Credit derivatives to wait until markets recover.
The rollout of credit default swaps (CDS) in India to hedge risks has been postponed once again as global markets are in the midst of a financial crisis. The Reserve Bank of India today said it will draw lessons from the recent turmoil and review the proposal to introduce CDS at an appropriate time.
A CDS is a contract, in which a buyer makes a series of payments to a seller and in exchange receives the right to a payoff if a credit instrument goes into default, or if a specific credit event, including bankruptcy or restructuring occurs.
The central bank had issued draft norms on CDS in May 2007 and revised it again in October 2007. In the past few weeks, several companies, including insurers and banks, were bailed out by their respective governments after they reported losses arising out of dabbling in CDS.
Last month's $85-billion US government-sponsored rescue of the American International Group was required because of the firm's involvement in credit-default swaps. Experts estimate the size of the CDS market to be in excess of $50 trillion.

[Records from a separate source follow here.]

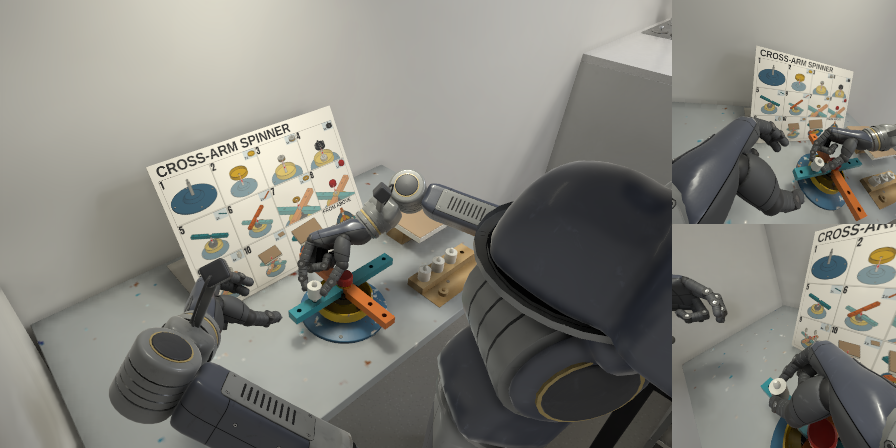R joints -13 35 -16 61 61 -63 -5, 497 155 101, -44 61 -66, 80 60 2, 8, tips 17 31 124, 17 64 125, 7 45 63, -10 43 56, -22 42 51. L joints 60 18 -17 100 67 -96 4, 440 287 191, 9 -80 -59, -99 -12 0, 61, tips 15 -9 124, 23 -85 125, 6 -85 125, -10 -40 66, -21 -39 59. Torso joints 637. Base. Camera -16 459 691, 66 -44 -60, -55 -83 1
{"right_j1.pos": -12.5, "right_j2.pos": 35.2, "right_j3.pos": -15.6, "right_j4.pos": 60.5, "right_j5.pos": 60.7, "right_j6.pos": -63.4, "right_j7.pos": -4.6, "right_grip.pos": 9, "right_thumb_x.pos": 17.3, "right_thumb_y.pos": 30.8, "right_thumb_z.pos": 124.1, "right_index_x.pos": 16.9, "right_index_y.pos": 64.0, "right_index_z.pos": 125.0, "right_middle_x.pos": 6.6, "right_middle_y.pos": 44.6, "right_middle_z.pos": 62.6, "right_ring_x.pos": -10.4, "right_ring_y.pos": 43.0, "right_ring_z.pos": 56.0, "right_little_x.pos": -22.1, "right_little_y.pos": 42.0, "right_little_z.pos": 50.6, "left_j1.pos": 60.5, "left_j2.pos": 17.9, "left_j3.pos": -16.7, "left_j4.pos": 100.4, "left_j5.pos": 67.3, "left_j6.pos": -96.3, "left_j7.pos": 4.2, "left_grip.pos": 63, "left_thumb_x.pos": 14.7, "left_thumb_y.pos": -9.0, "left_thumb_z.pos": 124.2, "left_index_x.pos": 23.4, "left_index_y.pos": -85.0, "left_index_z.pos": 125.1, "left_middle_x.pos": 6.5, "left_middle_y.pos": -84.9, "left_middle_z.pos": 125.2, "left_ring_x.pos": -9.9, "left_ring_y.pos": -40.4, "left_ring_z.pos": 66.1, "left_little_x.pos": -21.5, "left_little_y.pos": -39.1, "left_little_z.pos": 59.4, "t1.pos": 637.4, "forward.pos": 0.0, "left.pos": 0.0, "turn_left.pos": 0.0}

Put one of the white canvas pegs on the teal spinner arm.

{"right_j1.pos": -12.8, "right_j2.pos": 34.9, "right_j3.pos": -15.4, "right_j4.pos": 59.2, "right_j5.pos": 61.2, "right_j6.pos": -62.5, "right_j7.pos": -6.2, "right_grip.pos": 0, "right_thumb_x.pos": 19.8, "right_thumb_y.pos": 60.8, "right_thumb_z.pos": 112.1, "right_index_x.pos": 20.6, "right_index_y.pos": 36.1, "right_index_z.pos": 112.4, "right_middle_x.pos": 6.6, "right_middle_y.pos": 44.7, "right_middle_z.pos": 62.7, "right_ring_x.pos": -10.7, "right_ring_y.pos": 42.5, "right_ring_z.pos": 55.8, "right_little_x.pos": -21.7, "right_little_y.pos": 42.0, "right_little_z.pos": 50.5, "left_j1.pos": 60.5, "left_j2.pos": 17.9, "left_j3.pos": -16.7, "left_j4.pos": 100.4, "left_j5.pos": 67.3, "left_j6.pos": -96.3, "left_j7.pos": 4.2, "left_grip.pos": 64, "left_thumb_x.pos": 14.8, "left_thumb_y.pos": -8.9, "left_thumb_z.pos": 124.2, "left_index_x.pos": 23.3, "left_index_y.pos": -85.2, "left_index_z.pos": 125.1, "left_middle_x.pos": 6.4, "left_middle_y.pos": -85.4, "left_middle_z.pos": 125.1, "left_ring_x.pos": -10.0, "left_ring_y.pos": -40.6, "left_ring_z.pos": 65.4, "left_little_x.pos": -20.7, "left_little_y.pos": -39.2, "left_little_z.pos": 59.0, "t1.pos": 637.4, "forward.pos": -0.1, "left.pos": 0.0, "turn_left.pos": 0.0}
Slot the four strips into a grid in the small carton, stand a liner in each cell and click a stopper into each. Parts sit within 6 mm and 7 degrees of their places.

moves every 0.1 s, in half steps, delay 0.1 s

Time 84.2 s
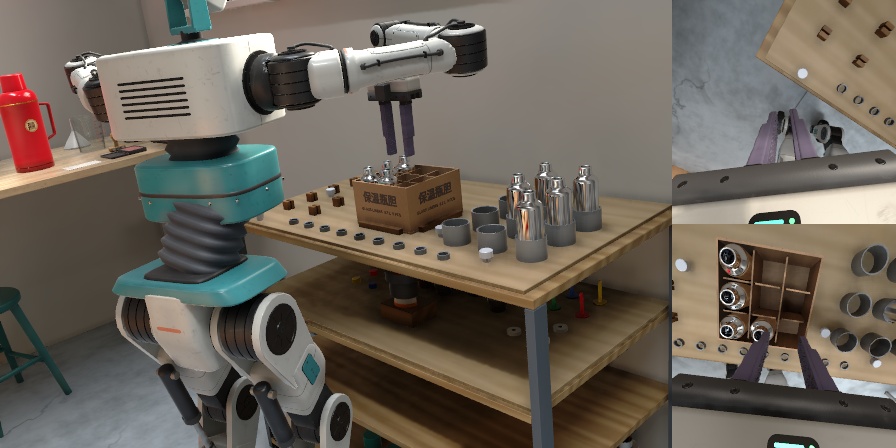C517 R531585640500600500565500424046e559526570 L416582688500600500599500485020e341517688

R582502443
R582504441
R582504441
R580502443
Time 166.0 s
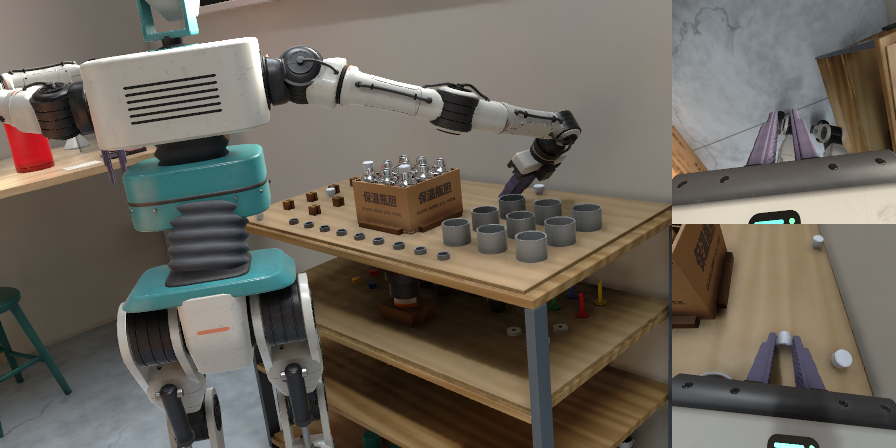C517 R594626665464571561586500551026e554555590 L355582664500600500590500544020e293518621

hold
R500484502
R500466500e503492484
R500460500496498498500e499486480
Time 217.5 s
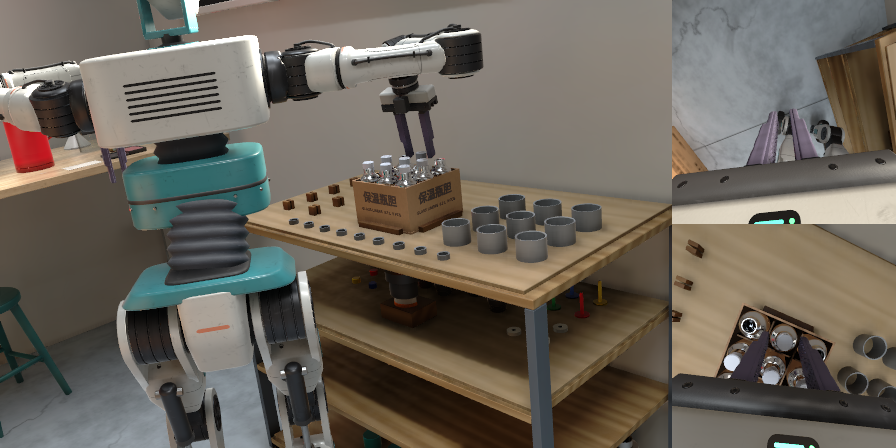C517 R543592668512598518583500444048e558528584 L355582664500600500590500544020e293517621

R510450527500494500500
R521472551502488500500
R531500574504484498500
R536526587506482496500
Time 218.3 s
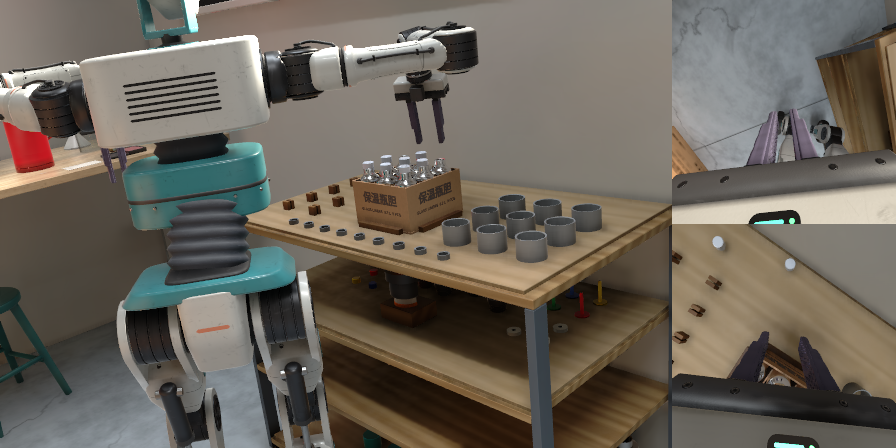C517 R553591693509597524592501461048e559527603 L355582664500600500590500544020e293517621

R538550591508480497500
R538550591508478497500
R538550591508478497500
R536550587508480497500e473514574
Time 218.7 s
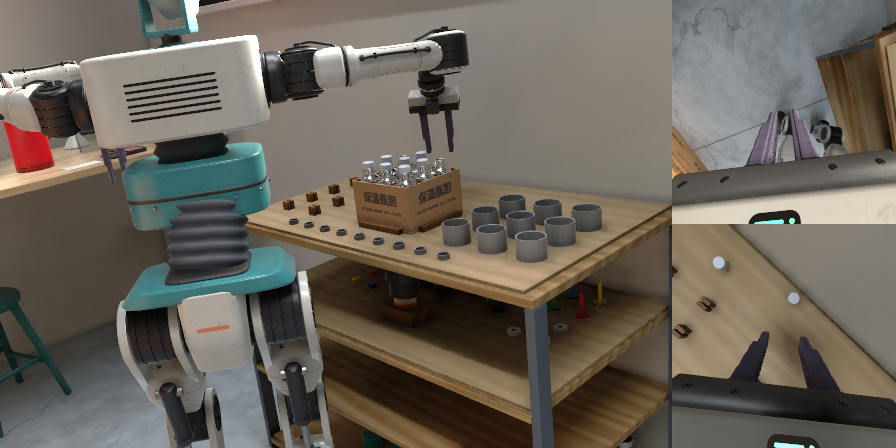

Meanwhile, RBI said it will launch Interest Rate Futures (IRF) contracts in early 2009 along with the necessary changes in the regulatory regime. An IRF contract allows the buyer to lock in a future investment rate.
RBI had earlier allowed banks to take trading positions in IRFs to add depth and liquidity to the market. The guidelines were also applicable to overseas branches of the domestic banks.
Also, a panel comprising officials of RBI and Securities and Exchange Board of India, the stock market regulator, is working on specifications, margins and regulatory issues for the banks to deal in contracts.